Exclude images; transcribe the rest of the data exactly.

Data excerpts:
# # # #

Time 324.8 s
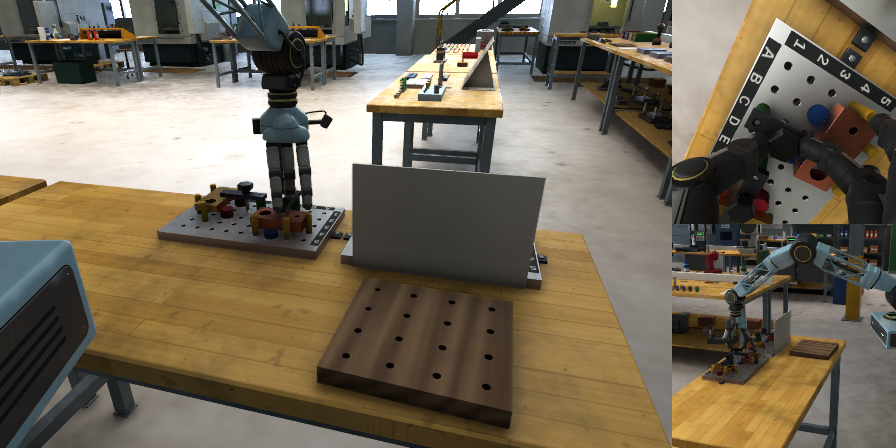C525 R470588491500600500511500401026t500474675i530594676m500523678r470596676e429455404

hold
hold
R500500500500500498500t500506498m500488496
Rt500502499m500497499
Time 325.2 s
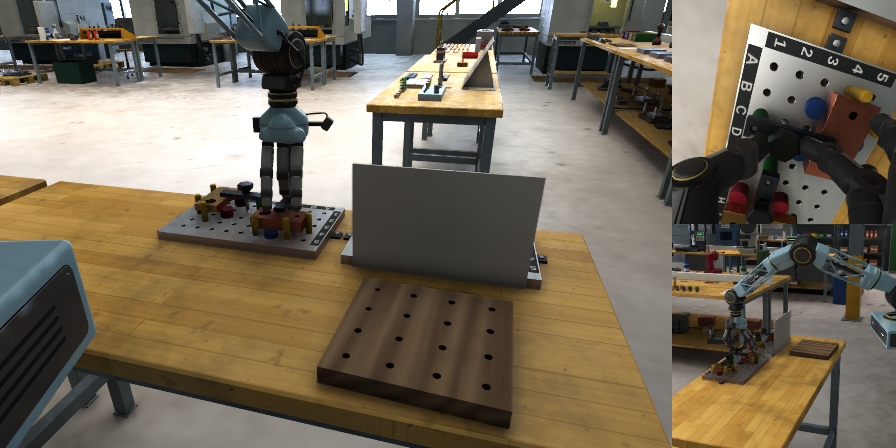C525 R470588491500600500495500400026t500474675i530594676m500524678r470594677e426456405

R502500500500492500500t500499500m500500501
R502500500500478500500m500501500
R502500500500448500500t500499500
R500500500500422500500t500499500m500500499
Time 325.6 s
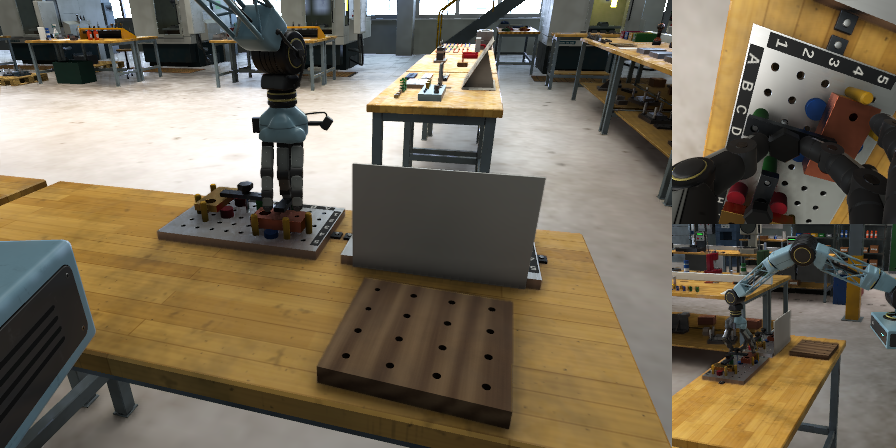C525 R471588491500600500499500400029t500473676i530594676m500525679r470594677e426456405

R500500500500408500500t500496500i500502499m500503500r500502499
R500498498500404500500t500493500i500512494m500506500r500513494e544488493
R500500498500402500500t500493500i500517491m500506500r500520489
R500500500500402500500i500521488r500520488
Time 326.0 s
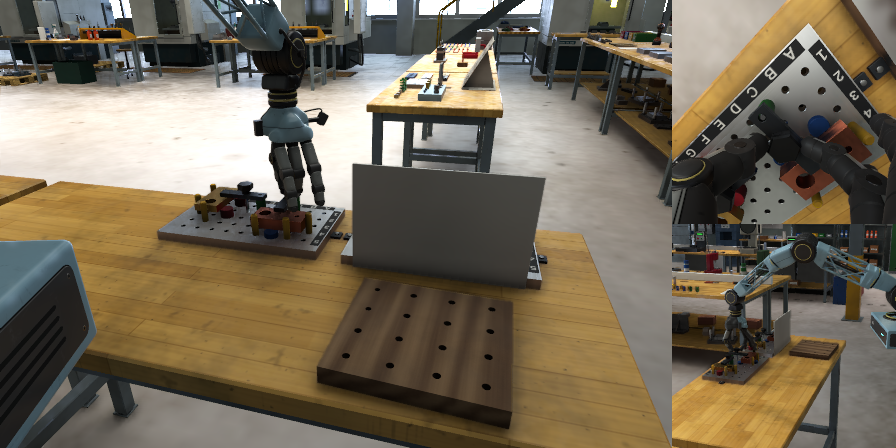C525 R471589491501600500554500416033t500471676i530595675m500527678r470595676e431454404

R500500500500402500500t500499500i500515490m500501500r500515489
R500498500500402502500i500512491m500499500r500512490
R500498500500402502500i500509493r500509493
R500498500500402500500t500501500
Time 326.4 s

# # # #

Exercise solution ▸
Time 324.8 s
C525 R470588491500600500511500401026t500474675i530594676m500523678r470596676e429455404

hold
hold
R500500500500500498500t500506498m500488496
Rt500502499m500497499
Time 325.2 s
C525 R470588491500600500495500400026t500474675i530594676m500524678r470594677e426456405

R502500500500492500500t500499500m500500501
R502500500500478500500m500501500
R502500500500448500500t500499500
R500500500500422500500t500499500m500500499
Time 325.6 s
C525 R471588491500600500499500400029t500473676i530594676m500525679r470594677e426456405

R500500500500408500500t500496500i500502499m500503500r500502499
R500498498500404500500t500493500i500512494m500506500r500513494e544488493
R500500498500402500500t500493500i500517491m500506500r500520489
R500500500500402500500i500521488r500520488
Time 326.0 s
C525 R471589491501600500554500416033t500471676i530595675m500527678r470595676e431454404

R500500500500402500500t500499500i500515490m500501500r500515489
R500498500500402502500i500512491m500499500r500512490
R500498500500402502500i500509493r500509493
R500498500500402500500t500501500
Time 326.4 s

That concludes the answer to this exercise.